In In re Alappat, 33 F.3d 1526 (Fed. Cir. 1994) (en banc) the question was the
eligibility for patent of a rasterizer that mathematically transforms data to eliminate
aliasing in a digital oscilloscope. The court held that a computer-implemented system
that produces a “useful, concrete, and tangible result” is Section 101 subject matter. Id.
at 1544. This court now rules that “a ‘useful, concrete and tangible result’ analysis
should no longer be relied on.” Maj. op. at 20 n.19.
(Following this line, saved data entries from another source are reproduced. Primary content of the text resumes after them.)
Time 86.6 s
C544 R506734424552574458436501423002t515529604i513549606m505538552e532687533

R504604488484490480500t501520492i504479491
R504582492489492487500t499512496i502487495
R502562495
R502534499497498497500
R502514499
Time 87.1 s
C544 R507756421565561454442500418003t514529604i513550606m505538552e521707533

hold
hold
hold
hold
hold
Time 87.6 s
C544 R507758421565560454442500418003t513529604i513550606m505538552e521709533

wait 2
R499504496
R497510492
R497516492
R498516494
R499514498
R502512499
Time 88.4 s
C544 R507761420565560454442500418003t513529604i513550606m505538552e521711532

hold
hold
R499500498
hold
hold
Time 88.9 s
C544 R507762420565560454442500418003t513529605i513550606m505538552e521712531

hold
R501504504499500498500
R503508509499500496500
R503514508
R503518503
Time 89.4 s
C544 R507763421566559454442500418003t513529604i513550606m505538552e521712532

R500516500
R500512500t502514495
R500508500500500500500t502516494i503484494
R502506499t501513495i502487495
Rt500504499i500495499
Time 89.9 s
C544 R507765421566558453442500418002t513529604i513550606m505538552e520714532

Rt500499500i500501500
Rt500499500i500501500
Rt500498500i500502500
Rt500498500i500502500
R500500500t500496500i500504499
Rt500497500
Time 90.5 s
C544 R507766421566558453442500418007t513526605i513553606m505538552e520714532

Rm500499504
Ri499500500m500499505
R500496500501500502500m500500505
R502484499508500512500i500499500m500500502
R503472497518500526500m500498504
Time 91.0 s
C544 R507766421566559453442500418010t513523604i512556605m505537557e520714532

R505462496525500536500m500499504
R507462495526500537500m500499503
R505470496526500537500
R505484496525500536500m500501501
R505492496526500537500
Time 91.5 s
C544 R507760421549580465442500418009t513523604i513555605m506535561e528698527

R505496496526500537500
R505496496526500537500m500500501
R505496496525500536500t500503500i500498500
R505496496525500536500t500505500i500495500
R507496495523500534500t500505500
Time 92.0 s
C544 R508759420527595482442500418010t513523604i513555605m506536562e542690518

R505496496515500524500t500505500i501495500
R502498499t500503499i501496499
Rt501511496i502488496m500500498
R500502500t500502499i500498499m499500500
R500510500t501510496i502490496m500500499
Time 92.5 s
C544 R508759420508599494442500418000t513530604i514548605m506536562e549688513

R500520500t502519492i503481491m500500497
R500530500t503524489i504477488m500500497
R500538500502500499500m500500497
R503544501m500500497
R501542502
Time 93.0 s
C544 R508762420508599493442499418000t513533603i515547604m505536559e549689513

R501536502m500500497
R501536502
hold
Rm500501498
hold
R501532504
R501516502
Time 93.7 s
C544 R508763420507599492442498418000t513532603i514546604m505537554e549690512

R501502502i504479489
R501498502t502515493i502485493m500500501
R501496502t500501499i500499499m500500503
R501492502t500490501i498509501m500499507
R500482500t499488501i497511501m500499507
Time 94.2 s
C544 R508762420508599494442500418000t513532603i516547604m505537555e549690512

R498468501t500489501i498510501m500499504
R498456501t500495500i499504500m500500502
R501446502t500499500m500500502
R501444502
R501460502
The Alappat court stressed the intent, embodied in the language of the statute,
that the patent system be broadly available to new and useful inventions:
The use of the expansive term “any” in §101 represents Congress’s intent
not to place any restrictions on the subject matter for which a patent may
be obtained beyond those specifically recited in §101 and other parts of
Title 35.
33 F.3d at 1542. This court looked to the Supreme Court’s guidance in its Section 101
decisions, and explained:
A close analysis of Diehr, Flook, and Benson reveals that the Supreme
Court never intended to create an overly broad, fourth category of
[mathematical] subject matter excluded from §101. Rather, at the core of
the Court’s analysis in each of these cases lies an attempt by the Court to
explain a rather straightforward concept, namely, that certain types of
mathematical subject matter, standing alone, represent nothing more than
abstract ideas until reduced to some type of practical application, and thus
that subject matter is not, in and of itself, entitled to patent protection.
Id. at 1543 (emphasis in original). The court cited the Supreme Court’s distinction
between abstract ideas and their practical application, and stated of the claimed
rasterizer: “This is not a disembodied mathematical concept which may be
characterized as an ‘abstract idea,’ but rather a specific machine to produce a useful,
concrete, and tangible result.” Id. at 1544.